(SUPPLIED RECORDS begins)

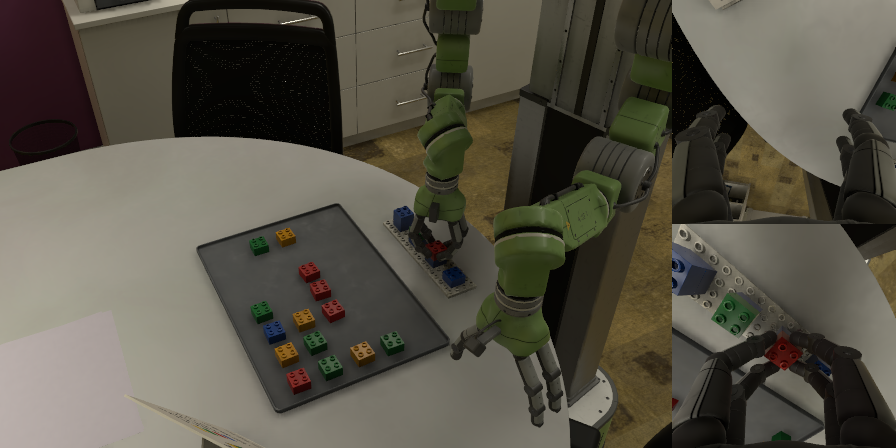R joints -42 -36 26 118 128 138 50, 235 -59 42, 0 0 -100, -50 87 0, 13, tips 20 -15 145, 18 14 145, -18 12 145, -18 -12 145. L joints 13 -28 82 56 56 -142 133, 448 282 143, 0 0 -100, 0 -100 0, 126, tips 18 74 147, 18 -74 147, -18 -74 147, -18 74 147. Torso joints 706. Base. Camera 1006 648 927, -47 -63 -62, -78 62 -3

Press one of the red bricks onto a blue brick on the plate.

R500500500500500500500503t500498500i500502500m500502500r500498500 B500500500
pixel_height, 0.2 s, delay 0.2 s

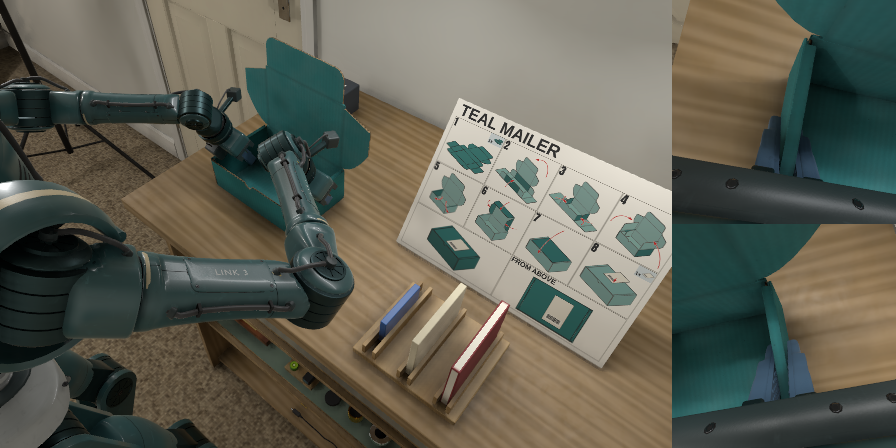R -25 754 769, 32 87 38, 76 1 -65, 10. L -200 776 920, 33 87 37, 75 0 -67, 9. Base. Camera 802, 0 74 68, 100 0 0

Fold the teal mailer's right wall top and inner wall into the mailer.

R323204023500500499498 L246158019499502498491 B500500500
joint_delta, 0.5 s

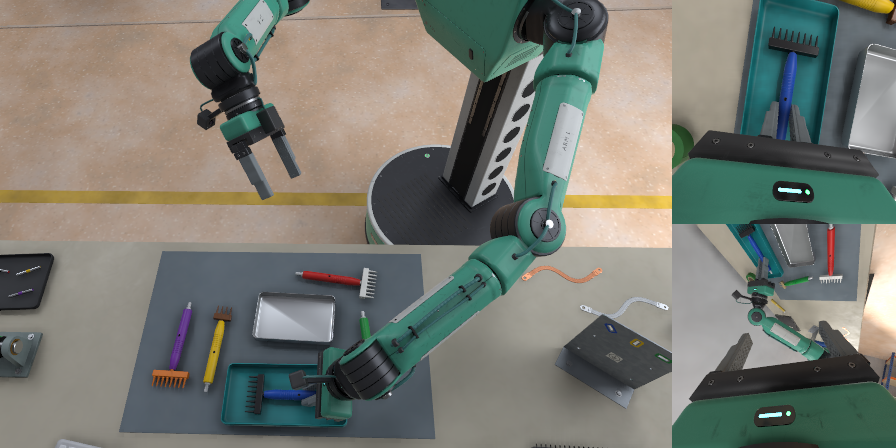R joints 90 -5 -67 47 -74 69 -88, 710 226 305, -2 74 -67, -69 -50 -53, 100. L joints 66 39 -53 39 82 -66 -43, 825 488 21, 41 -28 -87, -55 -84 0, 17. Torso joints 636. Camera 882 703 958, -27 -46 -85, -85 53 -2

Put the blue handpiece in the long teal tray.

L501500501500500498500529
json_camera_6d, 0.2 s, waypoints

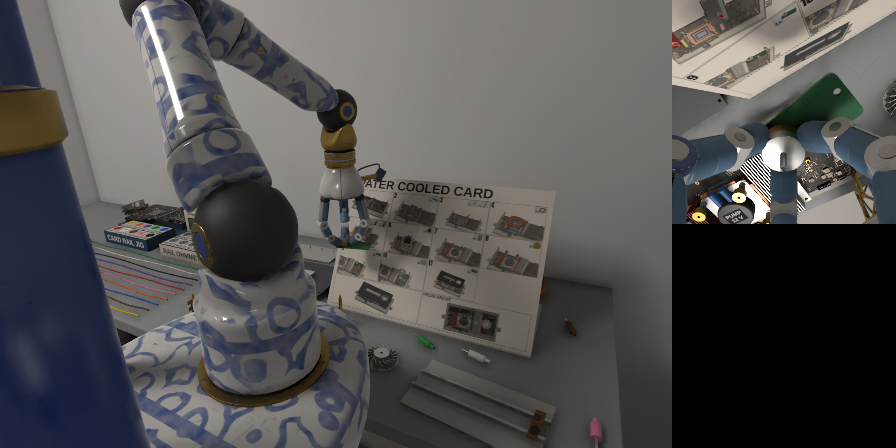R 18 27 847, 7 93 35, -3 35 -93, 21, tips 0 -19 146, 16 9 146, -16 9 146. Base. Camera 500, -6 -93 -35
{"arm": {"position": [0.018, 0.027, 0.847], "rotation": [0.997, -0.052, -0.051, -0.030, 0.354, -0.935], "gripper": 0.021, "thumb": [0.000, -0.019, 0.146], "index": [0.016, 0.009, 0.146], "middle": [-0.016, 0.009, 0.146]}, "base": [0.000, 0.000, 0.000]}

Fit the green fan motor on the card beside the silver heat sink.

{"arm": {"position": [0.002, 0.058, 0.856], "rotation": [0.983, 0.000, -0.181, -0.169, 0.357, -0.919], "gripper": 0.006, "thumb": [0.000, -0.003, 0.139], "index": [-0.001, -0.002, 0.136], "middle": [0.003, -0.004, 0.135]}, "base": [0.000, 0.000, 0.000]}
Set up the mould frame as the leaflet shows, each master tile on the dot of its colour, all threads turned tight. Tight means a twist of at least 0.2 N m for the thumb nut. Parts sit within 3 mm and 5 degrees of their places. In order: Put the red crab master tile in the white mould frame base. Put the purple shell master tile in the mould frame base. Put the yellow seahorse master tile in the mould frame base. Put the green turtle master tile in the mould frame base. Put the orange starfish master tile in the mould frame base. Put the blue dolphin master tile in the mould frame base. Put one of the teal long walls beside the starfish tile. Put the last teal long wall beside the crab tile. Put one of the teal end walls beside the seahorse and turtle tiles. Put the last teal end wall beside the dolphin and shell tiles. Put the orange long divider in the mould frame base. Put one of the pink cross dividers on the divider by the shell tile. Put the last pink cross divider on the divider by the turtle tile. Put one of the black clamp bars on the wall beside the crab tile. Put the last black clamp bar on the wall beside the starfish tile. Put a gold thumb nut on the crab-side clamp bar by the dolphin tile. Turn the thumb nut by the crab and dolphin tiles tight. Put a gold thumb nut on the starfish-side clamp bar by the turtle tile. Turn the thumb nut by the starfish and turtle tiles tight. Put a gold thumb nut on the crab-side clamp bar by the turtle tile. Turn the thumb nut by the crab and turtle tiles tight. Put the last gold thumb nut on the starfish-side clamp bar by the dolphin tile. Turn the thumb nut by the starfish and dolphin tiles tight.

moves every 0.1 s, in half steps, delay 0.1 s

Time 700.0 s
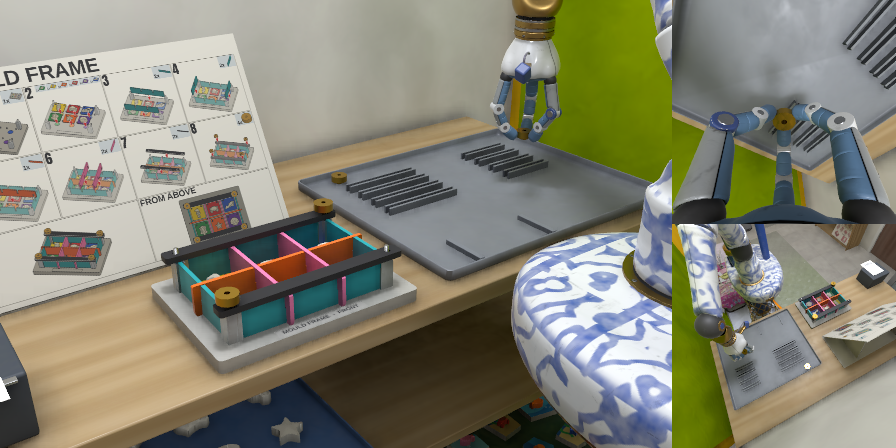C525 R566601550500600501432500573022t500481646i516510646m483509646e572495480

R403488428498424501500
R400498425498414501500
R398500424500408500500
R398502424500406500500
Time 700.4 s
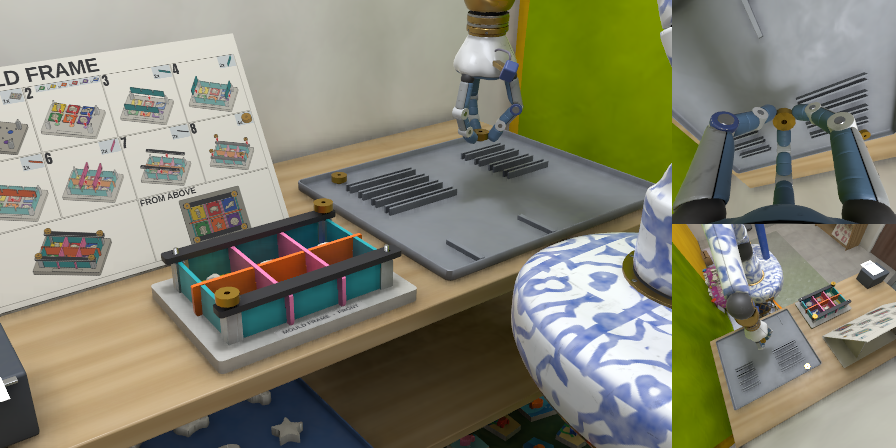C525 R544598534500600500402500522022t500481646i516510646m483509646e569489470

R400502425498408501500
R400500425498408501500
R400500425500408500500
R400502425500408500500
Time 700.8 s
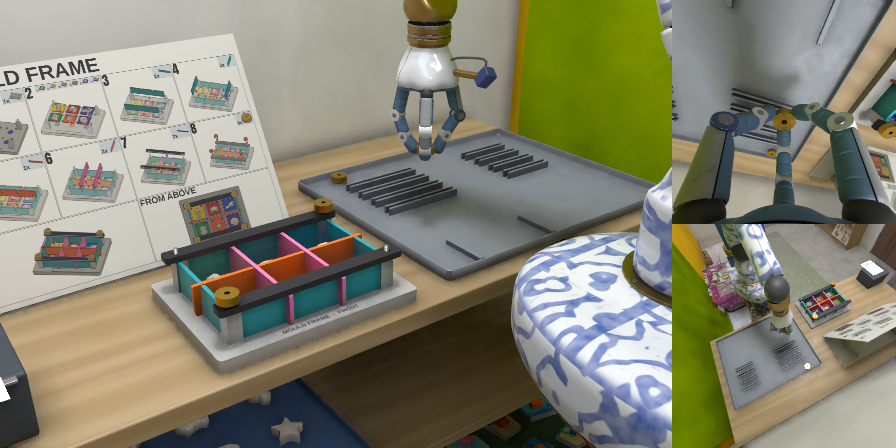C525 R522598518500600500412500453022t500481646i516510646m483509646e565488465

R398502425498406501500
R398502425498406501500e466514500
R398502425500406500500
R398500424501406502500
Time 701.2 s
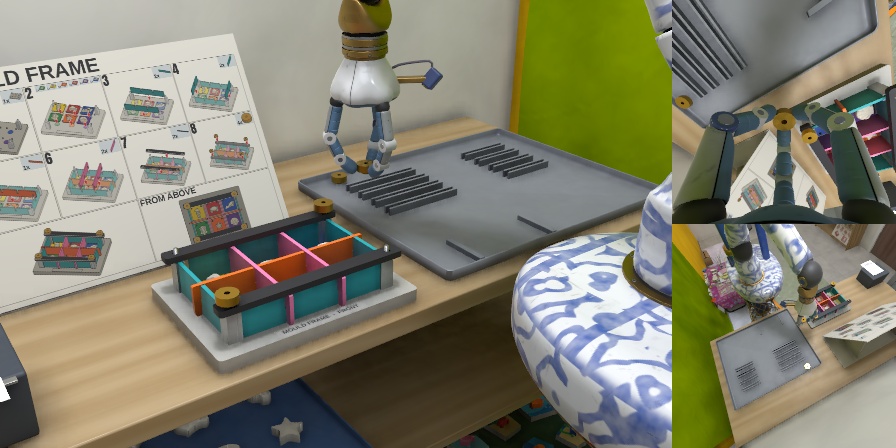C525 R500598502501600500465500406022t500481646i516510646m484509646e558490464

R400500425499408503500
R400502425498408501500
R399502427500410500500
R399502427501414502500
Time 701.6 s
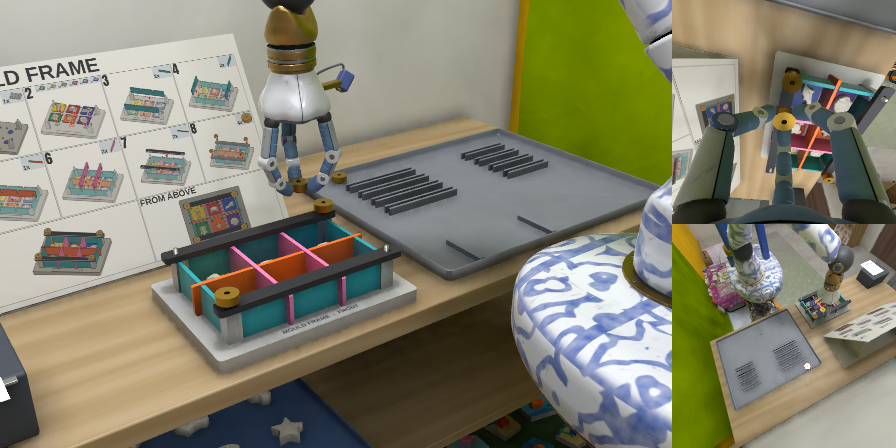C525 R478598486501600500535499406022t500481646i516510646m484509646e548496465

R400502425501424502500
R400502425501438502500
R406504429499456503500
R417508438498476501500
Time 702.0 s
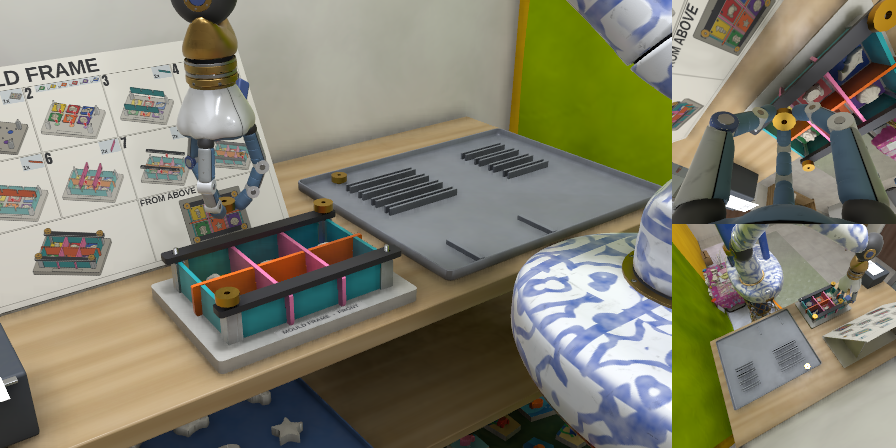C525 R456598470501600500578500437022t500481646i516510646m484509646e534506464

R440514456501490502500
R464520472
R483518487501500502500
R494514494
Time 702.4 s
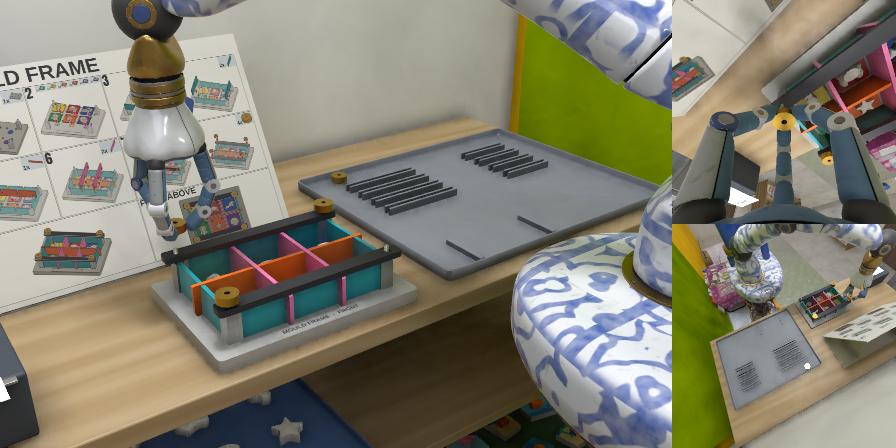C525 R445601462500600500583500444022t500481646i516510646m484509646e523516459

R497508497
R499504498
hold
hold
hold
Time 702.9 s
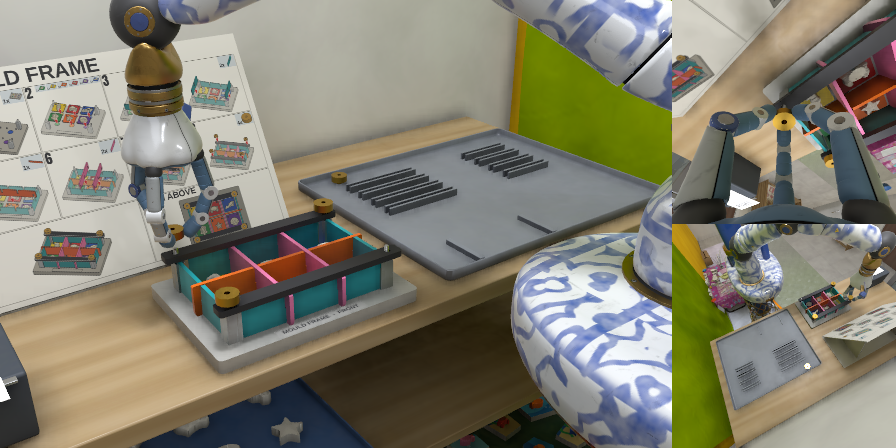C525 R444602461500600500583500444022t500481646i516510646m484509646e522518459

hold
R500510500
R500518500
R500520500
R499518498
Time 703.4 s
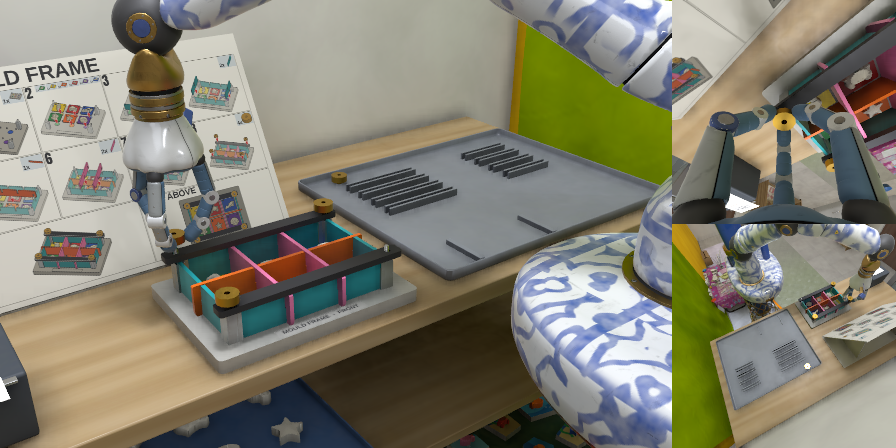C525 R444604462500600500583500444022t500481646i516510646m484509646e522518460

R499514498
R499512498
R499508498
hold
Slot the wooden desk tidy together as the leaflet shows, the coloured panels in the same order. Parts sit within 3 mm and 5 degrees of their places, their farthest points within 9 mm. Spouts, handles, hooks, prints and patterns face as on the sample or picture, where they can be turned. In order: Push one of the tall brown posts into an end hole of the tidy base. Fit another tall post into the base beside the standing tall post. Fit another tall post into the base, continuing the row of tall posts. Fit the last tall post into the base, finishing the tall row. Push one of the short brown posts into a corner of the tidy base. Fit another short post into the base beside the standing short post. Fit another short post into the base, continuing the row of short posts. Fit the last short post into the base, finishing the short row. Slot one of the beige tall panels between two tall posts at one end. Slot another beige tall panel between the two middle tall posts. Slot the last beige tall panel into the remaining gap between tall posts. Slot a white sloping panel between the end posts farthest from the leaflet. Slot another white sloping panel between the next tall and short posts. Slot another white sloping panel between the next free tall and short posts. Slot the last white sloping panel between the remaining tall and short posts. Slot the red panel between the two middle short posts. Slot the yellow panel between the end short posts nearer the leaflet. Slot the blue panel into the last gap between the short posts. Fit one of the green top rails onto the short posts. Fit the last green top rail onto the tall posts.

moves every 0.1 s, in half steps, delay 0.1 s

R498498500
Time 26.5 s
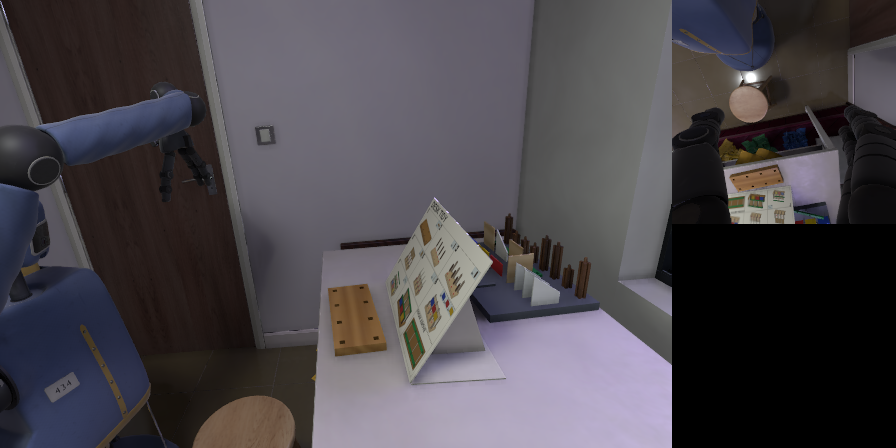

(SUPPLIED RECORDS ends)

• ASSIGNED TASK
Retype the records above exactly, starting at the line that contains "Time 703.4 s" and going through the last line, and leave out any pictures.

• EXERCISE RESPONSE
Time 703.4 s
C525 R444604462500600500583500444022t500481646i516510646m484509646e522518460

R499514498
R499512498
R499508498
hold
Slot the wooden desk tidy together as the leaflet shows, the coloured panels in the same order. Parts sit within 3 mm and 5 degrees of their places, their farthest points within 9 mm. Spouts, handles, hooks, prints and patterns face as on the sample or picture, where they can be turned. In order: Push one of the tall brown posts into an end hole of the tidy base. Fit another tall post into the base beside the standing tall post. Fit another tall post into the base, continuing the row of tall posts. Fit the last tall post into the base, finishing the tall row. Push one of the short brown posts into a corner of the tidy base. Fit another short post into the base beside the standing short post. Fit another short post into the base, continuing the row of short posts. Fit the last short post into the base, finishing the short row. Slot one of the beige tall panels between two tall posts at one end. Slot another beige tall panel between the two middle tall posts. Slot the last beige tall panel into the remaining gap between tall posts. Slot a white sloping panel between the end posts farthest from the leaflet. Slot another white sloping panel between the next tall and short posts. Slot another white sloping panel between the next free tall and short posts. Slot the last white sloping panel between the remaining tall and short posts. Slot the red panel between the two middle short posts. Slot the yellow panel between the end short posts nearer the leaflet. Slot the blue panel into the last gap between the short posts. Fit one of the green top rails onto the short posts. Fit the last green top rail onto the tall posts.

moves every 0.1 s, in half steps, delay 0.1 s

R498498500
Time 26.5 s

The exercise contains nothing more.